O menor tempo de resolução deste grupo foi o RE 45631, que durou 21 dias; não consigo criar qualquer hipótese para essa situação, porque não tem um padrão de repetição de casos com esse instrumento, neste grupo.

O maior tempo foi o da ADI-MC 1491. Essa ação foi protocolada em 14 de agosto de 1996, com pedido liminar, e só foi decidida em 08 de junho de 2014, são dezessete anos e nove meses, apenas para a decisão de indeferimento da liminar. O caso ainda não teve o mérito julgado. Uma hipótese para esse prazo é a complexidade do caso, que traz questionamentos de constitucionalidade quanto ao regime de exploração dos serviços de telecomunicações (Lei 9.295/1996).

Concluindo este tópico, é possível constatar que, nesses casos, o STF controla casos envolvendo o veto, mas que, excepcionalmente, altera o status quo da questão apresentada. Apesar disso, é possível extrair algumas interpretações que, potencialmente geram regras, quanto ao procedimento de oposição do veto, sendo elas:

(1) O prazo de oposição do veto é peremptório, o que significa que após o fim desse prazo o projeto de lei é considerado aprovado pelo Executivo. E se este não publicar, deve o presidente do Senado o fazer. Seguindo, assim, prescrição expressa da constituição (RMS 2920; RE 45631; MS 12226). E caso haja vício, o Executivo não pode argui-lo após esse prazo (Rp 493). (2) Não é admitido o arrependimento do veto, formalmente. Assim que

apresentado, não há meios formais para alterar a decisão (Rp 432).

(3) É juridicamente válido e vigente o veto, a partir da sua apresentação e não da sua publicação (RC 994)78.

(4) Independente da iniciativa do projeto de lei, o processo legislativo de criação das leis seguirá o trâmite constitucional geral, caso não seja previsto nenhum outro procedimento. Assim, existirá a fase Executiva e pode o chefe do poder Executivo vetar o projeto de lei, mesmo que não seja de sua iniciativa ou do Legislativo (RE 25601).

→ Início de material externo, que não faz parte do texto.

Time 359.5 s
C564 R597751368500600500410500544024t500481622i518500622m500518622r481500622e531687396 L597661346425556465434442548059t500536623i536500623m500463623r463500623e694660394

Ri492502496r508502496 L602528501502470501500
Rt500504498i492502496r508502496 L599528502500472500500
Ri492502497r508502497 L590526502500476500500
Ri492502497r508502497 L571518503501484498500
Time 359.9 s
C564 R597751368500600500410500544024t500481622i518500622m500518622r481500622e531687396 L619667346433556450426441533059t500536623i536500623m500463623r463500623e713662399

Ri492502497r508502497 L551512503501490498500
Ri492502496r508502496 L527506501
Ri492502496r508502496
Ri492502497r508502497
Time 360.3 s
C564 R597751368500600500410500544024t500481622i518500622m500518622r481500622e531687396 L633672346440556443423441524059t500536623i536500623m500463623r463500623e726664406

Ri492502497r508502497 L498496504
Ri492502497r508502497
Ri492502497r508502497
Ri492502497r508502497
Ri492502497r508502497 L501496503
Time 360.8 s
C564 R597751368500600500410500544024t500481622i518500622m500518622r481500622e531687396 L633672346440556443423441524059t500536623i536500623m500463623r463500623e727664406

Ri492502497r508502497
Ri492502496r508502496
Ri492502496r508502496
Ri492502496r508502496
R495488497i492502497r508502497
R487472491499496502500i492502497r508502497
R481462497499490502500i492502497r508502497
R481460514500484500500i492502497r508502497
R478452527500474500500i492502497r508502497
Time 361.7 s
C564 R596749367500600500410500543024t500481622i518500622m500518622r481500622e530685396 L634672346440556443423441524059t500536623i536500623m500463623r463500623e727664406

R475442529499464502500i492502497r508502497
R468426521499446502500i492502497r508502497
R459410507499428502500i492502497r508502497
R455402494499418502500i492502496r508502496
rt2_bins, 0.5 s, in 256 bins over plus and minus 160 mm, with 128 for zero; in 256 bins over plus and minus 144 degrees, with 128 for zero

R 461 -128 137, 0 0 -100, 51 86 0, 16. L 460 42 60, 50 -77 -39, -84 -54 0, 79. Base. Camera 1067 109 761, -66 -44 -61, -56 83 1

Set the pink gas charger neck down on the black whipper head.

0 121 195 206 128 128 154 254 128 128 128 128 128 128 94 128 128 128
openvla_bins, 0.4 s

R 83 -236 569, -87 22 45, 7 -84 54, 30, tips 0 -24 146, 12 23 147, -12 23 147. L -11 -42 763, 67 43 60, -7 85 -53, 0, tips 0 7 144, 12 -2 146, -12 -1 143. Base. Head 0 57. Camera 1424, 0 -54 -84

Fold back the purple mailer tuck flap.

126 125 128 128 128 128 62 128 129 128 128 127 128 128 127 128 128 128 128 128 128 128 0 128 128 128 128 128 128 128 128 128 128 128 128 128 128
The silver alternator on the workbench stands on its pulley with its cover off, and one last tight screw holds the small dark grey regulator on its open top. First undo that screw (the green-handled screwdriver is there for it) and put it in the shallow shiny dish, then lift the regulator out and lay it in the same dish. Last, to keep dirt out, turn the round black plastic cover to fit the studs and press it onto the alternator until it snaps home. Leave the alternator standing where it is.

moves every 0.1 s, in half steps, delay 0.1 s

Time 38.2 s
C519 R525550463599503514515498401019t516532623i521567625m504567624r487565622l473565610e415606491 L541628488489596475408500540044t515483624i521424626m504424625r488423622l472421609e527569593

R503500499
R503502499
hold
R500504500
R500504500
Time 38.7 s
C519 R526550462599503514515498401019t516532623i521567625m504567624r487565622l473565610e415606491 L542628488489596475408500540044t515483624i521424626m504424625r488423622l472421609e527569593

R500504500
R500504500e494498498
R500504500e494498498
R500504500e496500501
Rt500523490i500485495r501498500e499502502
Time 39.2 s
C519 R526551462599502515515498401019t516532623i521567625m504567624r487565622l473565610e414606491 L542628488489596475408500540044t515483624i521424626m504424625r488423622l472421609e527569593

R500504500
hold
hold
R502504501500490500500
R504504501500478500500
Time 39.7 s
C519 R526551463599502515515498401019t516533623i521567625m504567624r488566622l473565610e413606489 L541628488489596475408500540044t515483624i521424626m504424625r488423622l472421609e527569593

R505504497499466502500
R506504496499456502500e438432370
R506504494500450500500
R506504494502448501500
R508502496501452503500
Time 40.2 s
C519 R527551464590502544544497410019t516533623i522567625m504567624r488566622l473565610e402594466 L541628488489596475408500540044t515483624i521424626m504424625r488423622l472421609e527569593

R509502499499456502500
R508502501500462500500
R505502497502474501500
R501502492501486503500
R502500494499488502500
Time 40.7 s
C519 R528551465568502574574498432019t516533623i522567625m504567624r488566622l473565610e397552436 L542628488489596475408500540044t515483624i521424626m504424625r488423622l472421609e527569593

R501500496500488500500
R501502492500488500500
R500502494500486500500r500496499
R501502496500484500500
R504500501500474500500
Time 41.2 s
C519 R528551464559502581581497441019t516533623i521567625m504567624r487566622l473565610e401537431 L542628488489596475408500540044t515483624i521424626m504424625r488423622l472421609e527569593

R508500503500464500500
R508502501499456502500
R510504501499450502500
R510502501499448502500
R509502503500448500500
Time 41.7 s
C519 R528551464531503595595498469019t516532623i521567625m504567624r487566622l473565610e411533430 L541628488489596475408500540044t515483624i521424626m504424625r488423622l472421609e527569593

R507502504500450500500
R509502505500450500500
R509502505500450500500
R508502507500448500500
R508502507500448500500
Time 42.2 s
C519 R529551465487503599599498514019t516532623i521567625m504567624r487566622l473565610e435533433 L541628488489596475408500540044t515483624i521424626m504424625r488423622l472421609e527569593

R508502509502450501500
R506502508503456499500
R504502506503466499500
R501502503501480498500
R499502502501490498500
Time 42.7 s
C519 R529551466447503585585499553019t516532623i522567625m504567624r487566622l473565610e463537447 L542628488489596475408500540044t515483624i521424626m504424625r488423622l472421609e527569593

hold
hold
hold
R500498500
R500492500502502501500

(5) O veto parcial pode abranger texto integral de artigo, parágrafo, inciso ou alínea, de maneira autônoma, desde que não fique prejudicada as condições de subsistência desses (ADI-MC 1491).

As características desses casos são de situações em que se tornam evidentes os conflitos entre o poder Executivo e o poder Legislativo, mas que não aparentam ser urgentes. Contudo, é possível verificar como as autoridades se relacionam nesses casos.

78 Tenho algumas dúvidas quanto, ainda, a validade dessa interpretação. Uma vez que, atualmente, juridicamente, só existe o veto após a sua publicação formal, pois os seus efeitos só começam quando o ato se torna público.